26/06/2022 : Jésus tue ou sauve ?

Prédication du 17/06/2023 par le pasteur Marc LABARTHE

Luc 9,51 à 62       Galates 5,1+13-25

Luc 9:51 dit que Le moment approche où Jésus doit quitter ce monde. Alors il décide avec assurance de prendre la route de Jérusalem. Luc va répèter ce motif du voyage de Jésus au moins huit fois dans les 10 chap suivants. Il souligne ainsi que Jésus se dirige inexorablement vers son destin à Jérusalem. Rien ne l’arrêtera. C’est son destin divin. Le récit de ce voyage se termine avec son entrée triomphale à Jérusalem, où Luc écrit que chaque jour il enseignait au temple (19:47).

Cependant Luc ne fait pas un récit de voyage. Il s’intéresse plus à la théologie qu’à la géographie : Ce qu’indique bien le grec : Jésus rend ferme son visage pour marcher vers Jérusalem. Et dès sa décision qui s’imprime sur son visage, les problèmes externes et internes se dressent devant lui. C’est une manière d’annoncer par avance le terme funeste qui l’attend. 

Jésus envoie une avant-garde devant lui pour préparer son passage dans un village samaritain. Vouloir passer par la Samarie dans le pélerinage vers Jérusalem, c’est on ne peut plus provoquant ! L’hostilité ethnique ancienne entre Juifs et Samaritains ne peut que provoquer des étincelles !  Jésus et sa troupe ne sont pas le bienvenu parce qu’il a le visage tourné vers Jérusalem.(53) Mais cela permet de mettre en lumière la réaction de Jacques et Jean, qui explosent de rage: Seigneur veux-tu que nous appelions le feu du ciel pour les détruire ? Dans leur excès de zèle, ils veulent une démonstration publique de la colère de Dieu qui consumerait ceux qu’ils prennent pour ennemis. 

Ils ont de qui tenir, puisque Elie, le grand prophète d’Iraël, a fait descendre le feu du ciel sur des hommes arrogants. Leur explosion de colère illustre ce que l’épître aux Galates appelle des accès de rage ou de fureur (5:20). Il semble donc que les disciples de Jésus et les premiers chrétiens n’étaient pas exempts de paroles virulentes et de comportements colériques ! Et il y a de quoi ! un refus d’hospitalité aussi grossier, c’est contraire à la plus élémentaire attitude humaine, ne trouvez-vous pas ? C’est bien ce que beaucoup ont dit dans le vote dimanche dernier ? 

Or, au lieu de vitupérer contre les Samaritains qui le rejetent, Jésus réprimande Jacques et Jean, qui pensent le défendre en demandant à Dieu de détruire tout ce mal qui leur est fait. Vous imaginez ce qu’ils ont ressenti face à ce renversement !? La marche vers le village suivant a dû être plutôt silencieux…

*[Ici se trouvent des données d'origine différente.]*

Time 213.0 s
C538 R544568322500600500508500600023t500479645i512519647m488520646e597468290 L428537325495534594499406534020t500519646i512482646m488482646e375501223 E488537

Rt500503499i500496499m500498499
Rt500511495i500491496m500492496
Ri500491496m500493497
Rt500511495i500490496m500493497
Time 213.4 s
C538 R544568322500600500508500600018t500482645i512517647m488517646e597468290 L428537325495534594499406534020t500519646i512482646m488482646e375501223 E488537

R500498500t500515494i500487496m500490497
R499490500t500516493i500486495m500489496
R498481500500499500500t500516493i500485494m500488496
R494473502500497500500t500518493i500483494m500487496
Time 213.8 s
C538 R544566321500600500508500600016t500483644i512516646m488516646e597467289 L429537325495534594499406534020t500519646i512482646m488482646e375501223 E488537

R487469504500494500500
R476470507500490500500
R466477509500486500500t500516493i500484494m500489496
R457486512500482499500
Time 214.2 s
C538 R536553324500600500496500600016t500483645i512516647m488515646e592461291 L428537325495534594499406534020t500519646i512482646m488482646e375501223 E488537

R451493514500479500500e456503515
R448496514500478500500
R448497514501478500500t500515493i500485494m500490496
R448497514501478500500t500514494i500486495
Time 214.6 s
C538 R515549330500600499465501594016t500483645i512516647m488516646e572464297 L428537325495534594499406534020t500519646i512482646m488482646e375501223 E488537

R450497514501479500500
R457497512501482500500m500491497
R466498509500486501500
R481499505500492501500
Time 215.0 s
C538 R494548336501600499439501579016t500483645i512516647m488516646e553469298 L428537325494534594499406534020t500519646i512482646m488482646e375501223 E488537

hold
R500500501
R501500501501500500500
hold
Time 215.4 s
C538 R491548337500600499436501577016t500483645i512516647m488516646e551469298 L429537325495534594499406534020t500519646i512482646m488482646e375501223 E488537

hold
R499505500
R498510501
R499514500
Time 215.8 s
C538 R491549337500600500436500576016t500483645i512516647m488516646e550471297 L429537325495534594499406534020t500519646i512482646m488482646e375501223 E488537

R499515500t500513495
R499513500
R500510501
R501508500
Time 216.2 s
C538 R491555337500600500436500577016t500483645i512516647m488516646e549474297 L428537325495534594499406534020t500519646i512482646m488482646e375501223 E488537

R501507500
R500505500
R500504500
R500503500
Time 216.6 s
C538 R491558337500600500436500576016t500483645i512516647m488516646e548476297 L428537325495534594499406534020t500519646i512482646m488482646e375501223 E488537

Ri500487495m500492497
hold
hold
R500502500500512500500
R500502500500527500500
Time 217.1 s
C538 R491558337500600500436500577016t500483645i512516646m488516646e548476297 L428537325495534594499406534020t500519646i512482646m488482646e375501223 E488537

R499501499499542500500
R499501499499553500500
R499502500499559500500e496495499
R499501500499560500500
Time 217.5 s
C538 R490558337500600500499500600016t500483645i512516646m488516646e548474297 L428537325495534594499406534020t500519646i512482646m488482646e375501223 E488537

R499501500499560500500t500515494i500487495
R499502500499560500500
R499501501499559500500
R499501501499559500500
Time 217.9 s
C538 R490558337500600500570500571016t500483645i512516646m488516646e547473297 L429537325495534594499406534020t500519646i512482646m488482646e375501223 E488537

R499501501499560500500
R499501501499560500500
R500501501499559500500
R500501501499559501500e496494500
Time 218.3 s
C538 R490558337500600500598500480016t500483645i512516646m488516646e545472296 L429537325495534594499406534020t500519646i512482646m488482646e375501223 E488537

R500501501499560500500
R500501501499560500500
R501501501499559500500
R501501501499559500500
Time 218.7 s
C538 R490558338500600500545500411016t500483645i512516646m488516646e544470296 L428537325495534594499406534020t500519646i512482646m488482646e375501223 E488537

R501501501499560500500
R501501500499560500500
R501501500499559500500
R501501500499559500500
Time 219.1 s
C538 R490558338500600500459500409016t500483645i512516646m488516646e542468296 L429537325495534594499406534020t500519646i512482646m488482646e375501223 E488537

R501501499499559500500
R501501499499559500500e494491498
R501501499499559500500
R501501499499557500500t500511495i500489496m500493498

Votre bible a peut-être des notes en bas de pages; elles indiquent ici, que des manuscrits grecs insèrent entre les v.55 et 56, une variante longue qui remplace le verbe réprimander, et qui fait parler Jésus, nous donnant ainsi ce qu’il aurait dit dans son reproche à Jq et Jn : Au lieu de Jésus les réprimanda, la variante propose : Et Jésus leur dit : Vous ne savez pas de quel esprit vous êtes, car le Fils de l’homme n’est pas venu pour détruire la vie des hommes, mais pour les sauver. De toute évidence, pour un copiste ultérieur, la simple réprimande de Jésus n’était pas suffisante;  elle ne permettait pas de comprendre pourquoi Jésus n’était pas d’accord avec la proposition pourtant légitime de Jq et Jn. Ce copiste voulait dénoncer la haine de Jq et Jn de façon catégorique, et il a donc fait un commentaire, une glose, sur le texte.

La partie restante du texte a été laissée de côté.